Abstract P4-03-13: Combined estrogen receptor alpha and XPO1 targeting to overcome endocrine resistance

Abstract

Abstract The majority of breast cancer-specific deaths occur in women with recurrent, ERα (+), metastatic tumors that are initially responsive to endocrine therapy yet become endocrine-resistant. There is a critical need for novel therapeutic approaches to re-sensitize recurrent ERα (+) tumors to endocrine therapies. The objective of this study was to elucidate mechanisms of improved effectiveness of combined targeting of ERα and XPO1, a nuclear transport protein in overcoming endocrine resistance. Using Cignal Finder pathway profiling, Seahorse metabolic profiling and GC/MS whole metabolite profiling, we found that combination of 4-OH-Tamoxifen (4-OH-Tam) and Selinexor (SXR), a highly selective XPO1 inhibitor that is currently in clinical trials for leukemia and prostate cancer, inhibited Akt phosphorylation by changing the phosphorylation status and localization of the kinase.

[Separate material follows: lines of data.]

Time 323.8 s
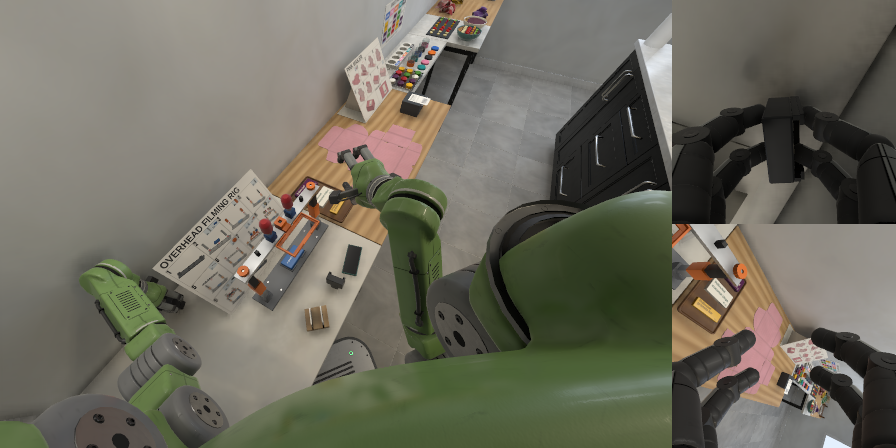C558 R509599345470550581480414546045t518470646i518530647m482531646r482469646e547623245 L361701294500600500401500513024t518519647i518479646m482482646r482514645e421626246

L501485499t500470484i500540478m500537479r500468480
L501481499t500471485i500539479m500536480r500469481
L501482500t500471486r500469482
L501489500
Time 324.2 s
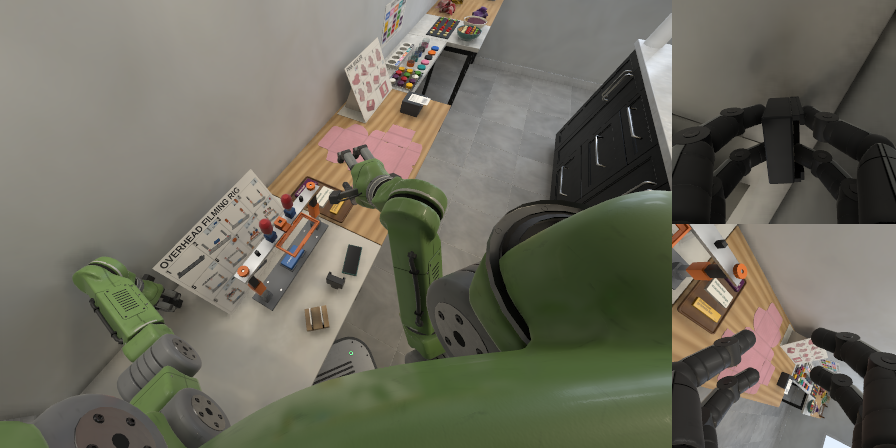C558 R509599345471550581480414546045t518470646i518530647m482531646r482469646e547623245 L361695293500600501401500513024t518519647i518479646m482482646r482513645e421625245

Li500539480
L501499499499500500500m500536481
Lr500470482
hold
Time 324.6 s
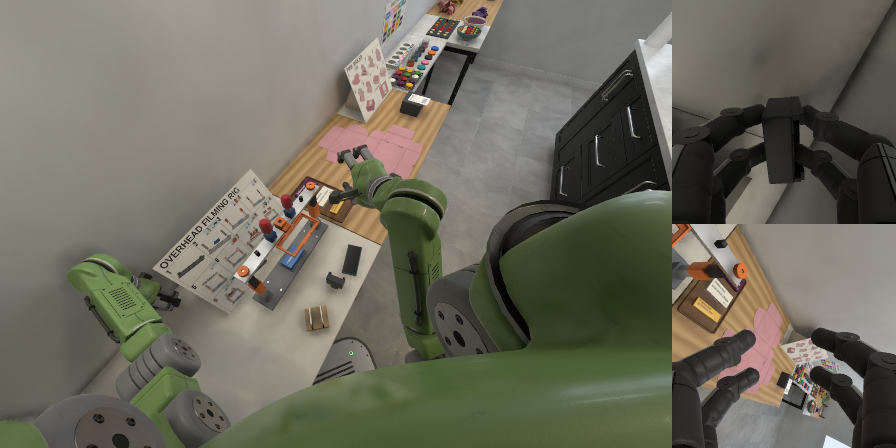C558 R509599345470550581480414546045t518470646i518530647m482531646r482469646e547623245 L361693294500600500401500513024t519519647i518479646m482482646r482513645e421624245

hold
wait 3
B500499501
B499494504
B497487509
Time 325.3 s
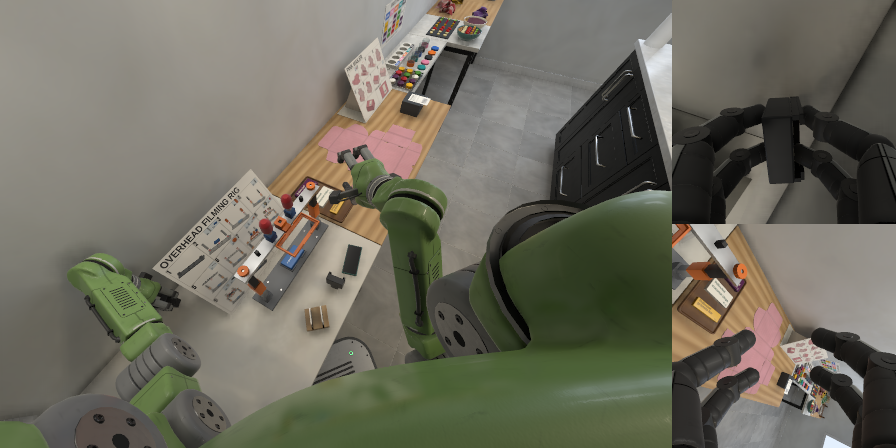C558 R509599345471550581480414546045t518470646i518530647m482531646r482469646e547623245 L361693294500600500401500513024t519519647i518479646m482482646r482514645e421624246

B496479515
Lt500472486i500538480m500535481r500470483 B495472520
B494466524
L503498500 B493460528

Since we observed dramatic changes in Akt activity, we hypothesized that metabolic pathways and consequently metabolic profile of breast cancer cells would change in the presence of 4-OH-Tam and SXR. These cells were more dependent on mitochondria for energy production. Their glucose and fatty acid dependency decreased in the presence of SXR and cells were more dependent on glutamine as the mitochondrial fuel source. We demonstrated that combined targeting of XPO1 and ERα rewires metabolic pathways and induce autophagy. Remodeling metabolic pathways to regenerate new vulnerabilities in endocrine-resistant tumors is novel, and given the need for better strategies for improving therapy response of relapsed ERα (+) tumors, our findings show great promise for combined targeting of ERα and XPO1 in the clinic to reduce cancer recurrences. Citation Format: Madak Erdogan Z, Kulkoyluoglu E. Combined estrogen receptor alpha and XPO1 targeting to overcome endocrine resistance [abstract]. In: Proceedings of the 2017 San Antonio Breast Cancer Symposium; 2017 Dec 5-9; San Antonio, TX. Philadelphia (PA): AACR; Cancer Res 2018;78(4 Suppl):Abstract nr P4-03-13.